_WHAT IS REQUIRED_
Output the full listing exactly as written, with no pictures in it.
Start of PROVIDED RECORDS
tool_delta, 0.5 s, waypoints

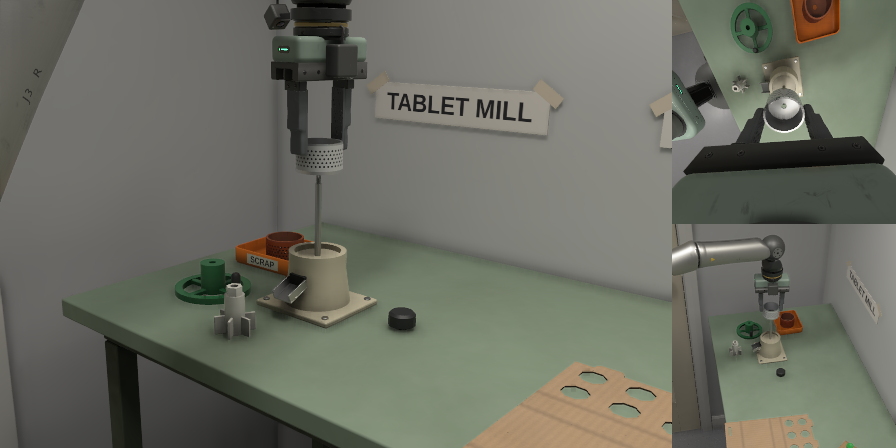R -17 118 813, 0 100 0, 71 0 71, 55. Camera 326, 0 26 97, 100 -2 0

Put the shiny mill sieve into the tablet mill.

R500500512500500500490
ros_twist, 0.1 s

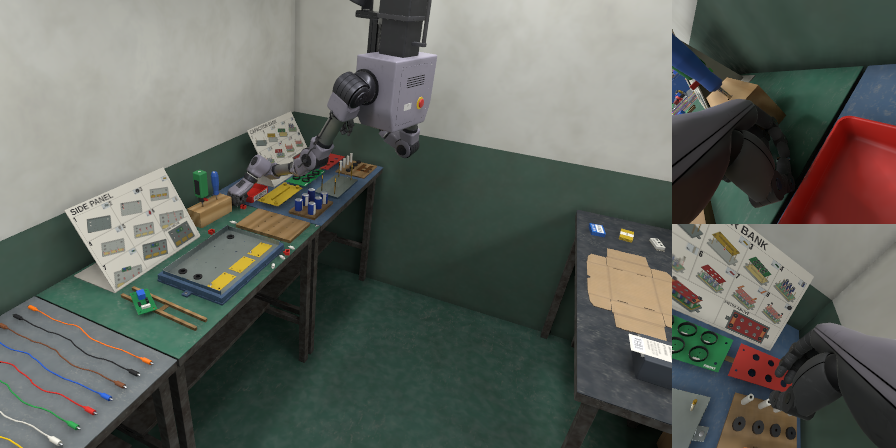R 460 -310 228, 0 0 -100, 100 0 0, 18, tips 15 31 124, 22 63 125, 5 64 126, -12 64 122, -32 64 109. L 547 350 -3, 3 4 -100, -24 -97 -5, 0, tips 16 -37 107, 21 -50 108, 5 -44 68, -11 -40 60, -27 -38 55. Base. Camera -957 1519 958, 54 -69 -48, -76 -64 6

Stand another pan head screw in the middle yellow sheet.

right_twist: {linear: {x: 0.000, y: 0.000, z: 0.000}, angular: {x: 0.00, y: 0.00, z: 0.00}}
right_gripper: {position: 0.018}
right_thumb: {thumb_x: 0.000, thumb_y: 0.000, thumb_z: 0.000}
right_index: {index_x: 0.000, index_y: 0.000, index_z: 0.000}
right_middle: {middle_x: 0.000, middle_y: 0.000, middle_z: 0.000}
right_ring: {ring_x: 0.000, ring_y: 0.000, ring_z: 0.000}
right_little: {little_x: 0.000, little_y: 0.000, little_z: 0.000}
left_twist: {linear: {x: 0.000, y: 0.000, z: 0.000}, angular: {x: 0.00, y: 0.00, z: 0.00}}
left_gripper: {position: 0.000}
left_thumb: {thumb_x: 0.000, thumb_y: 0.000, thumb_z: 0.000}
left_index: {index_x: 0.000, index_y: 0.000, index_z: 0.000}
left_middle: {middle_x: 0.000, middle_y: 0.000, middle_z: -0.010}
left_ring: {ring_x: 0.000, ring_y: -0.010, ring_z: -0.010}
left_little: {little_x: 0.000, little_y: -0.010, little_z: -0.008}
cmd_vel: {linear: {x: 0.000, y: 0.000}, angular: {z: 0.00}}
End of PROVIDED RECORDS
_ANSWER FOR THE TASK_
tool_delta, 0.5 s, waypoints

R -17 118 813, 0 100 0, 71 0 71, 55. Camera 326, 0 26 97, 100 -2 0

Put the shiny mill sieve into the tablet mill.

R500500512500500500490
ros_twist, 0.1 s

R 460 -310 228, 0 0 -100, 100 0 0, 18, tips 15 31 124, 22 63 125, 5 64 126, -12 64 122, -32 64 109. L 547 350 -3, 3 4 -100, -24 -97 -5, 0, tips 16 -37 107, 21 -50 108, 5 -44 68, -11 -40 60, -27 -38 55. Base. Camera -957 1519 958, 54 -69 -48, -76 -64 6

Stand another pan head screw in the middle yellow sheet.

right_twist: {linear: {x: 0.000, y: 0.000, z: 0.000}, angular: {x: 0.00, y: 0.00, z: 0.00}}
right_gripper: {position: 0.018}
right_thumb: {thumb_x: 0.000, thumb_y: 0.000, thumb_z: 0.000}
right_index: {index_x: 0.000, index_y: 0.000, index_z: 0.000}
right_middle: {middle_x: 0.000, middle_y: 0.000, middle_z: 0.000}
right_ring: {ring_x: 0.000, ring_y: 0.000, ring_z: 0.000}
right_little: {little_x: 0.000, little_y: 0.000, little_z: 0.000}
left_twist: {linear: {x: 0.000, y: 0.000, z: 0.000}, angular: {x: 0.00, y: 0.00, z: 0.00}}
left_gripper: {position: 0.000}
left_thumb: {thumb_x: 0.000, thumb_y: 0.000, thumb_z: 0.000}
left_index: {index_x: 0.000, index_y: 0.000, index_z: 0.000}
left_middle: {middle_x: 0.000, middle_y: 0.000, middle_z: -0.010}
left_ring: {ring_x: 0.000, ring_y: -0.010, ring_z: -0.010}
left_little: {little_x: 0.000, little_y: -0.010, little_z: -0.008}
cmd_vel: {linear: {x: 0.000, y: 0.000}, angular: {z: 0.00}}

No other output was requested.